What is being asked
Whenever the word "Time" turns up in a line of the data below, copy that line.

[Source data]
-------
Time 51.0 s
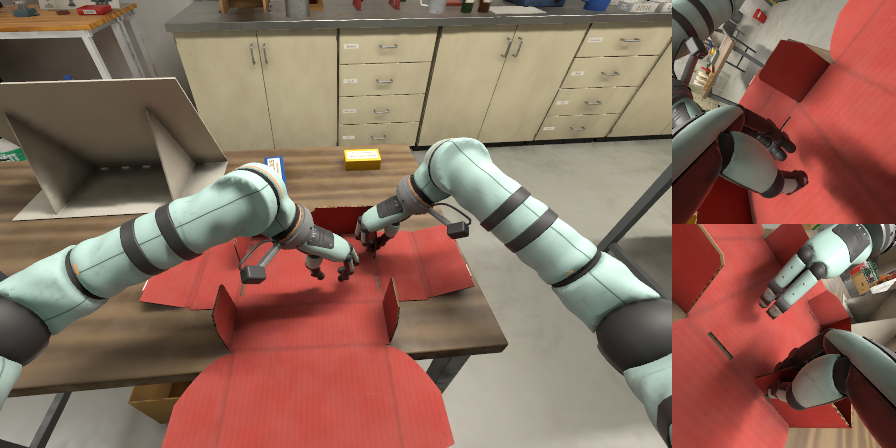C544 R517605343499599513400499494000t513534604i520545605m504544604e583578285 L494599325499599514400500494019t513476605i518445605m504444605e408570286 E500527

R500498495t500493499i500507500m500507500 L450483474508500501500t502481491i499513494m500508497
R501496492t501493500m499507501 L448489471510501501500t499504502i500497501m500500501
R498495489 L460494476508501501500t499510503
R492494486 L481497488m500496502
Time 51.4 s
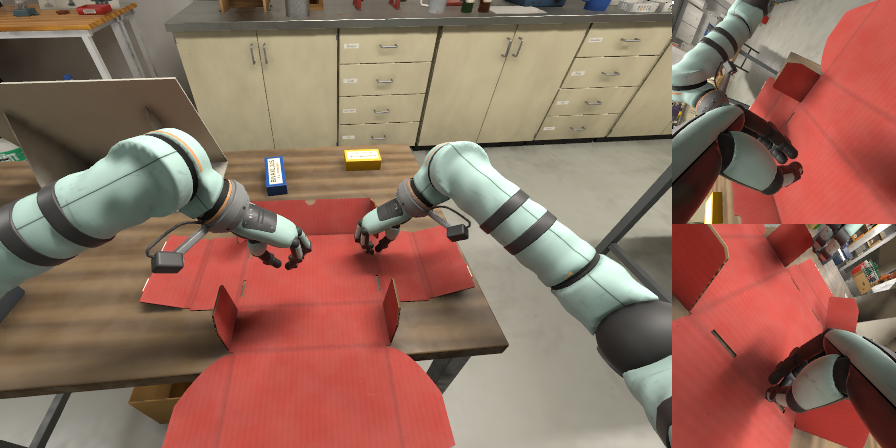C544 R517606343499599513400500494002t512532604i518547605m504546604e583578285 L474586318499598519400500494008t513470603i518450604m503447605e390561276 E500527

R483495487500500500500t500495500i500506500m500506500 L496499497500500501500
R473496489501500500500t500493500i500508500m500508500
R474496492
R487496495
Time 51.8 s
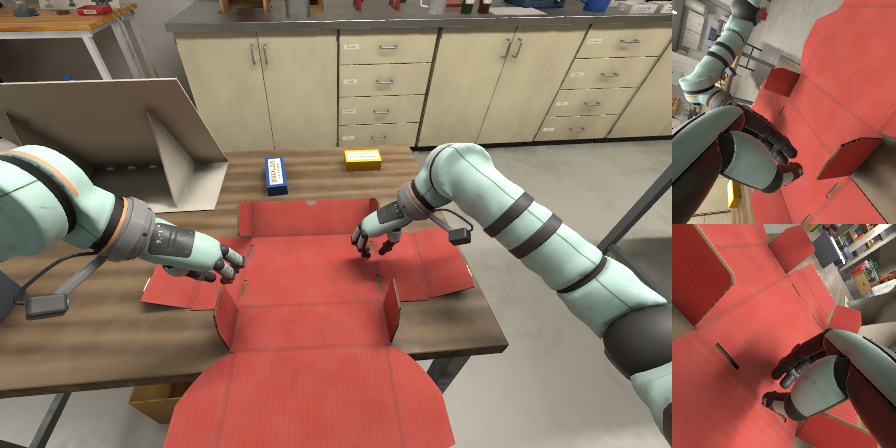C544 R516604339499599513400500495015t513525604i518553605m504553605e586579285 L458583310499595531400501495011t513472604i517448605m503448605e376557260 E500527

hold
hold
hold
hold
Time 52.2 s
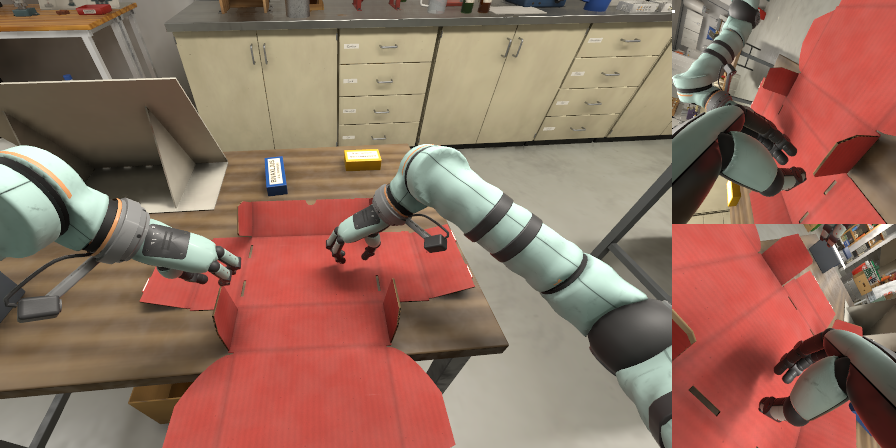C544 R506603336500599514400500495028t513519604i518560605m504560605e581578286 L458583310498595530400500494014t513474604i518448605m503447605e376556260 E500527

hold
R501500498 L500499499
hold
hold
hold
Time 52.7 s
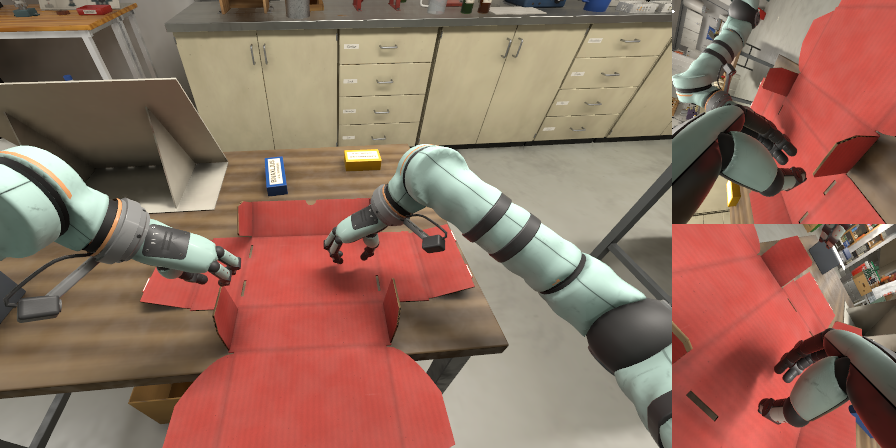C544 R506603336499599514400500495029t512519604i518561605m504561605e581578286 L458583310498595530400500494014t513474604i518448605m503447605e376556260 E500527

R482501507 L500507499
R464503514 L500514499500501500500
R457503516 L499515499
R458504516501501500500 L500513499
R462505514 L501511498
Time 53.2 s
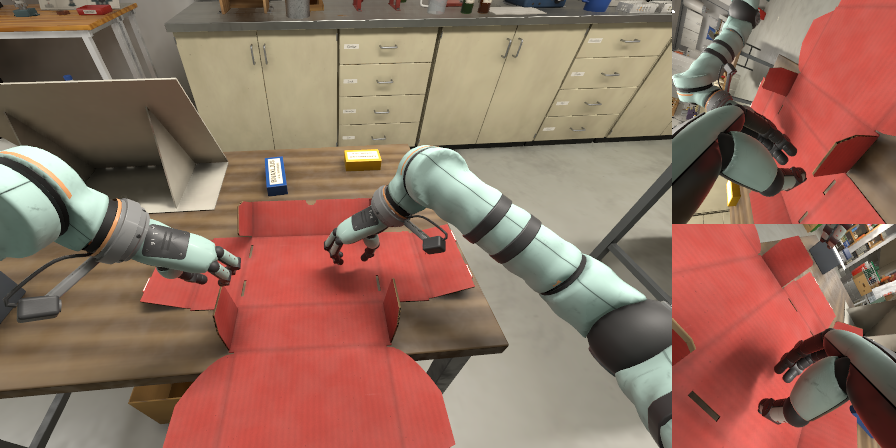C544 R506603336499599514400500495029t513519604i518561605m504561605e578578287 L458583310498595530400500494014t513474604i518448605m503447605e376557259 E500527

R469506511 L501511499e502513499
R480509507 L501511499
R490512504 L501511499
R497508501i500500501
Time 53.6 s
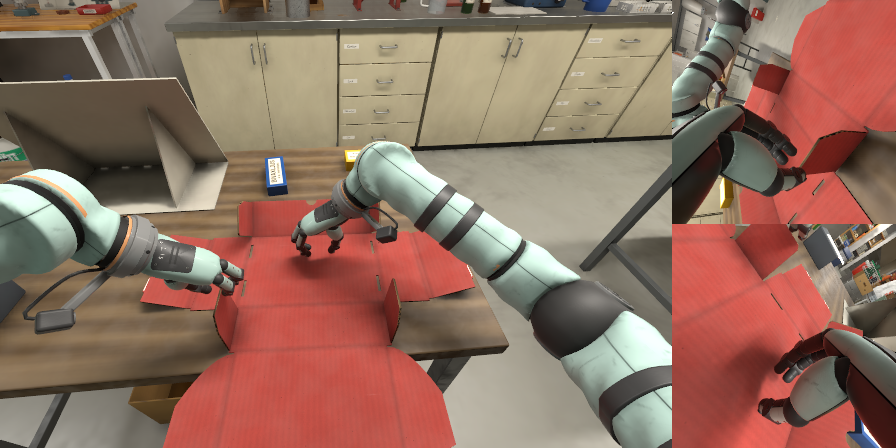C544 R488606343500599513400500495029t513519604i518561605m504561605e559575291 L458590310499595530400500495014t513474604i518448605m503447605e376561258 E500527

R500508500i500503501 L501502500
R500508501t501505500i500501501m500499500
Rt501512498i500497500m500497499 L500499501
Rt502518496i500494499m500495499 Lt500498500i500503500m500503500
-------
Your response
Time 51.0 s
Time 51.4 s
Time 51.8 s
Time 52.2 s
Time 52.7 s
Time 53.2 s
Time 53.6 s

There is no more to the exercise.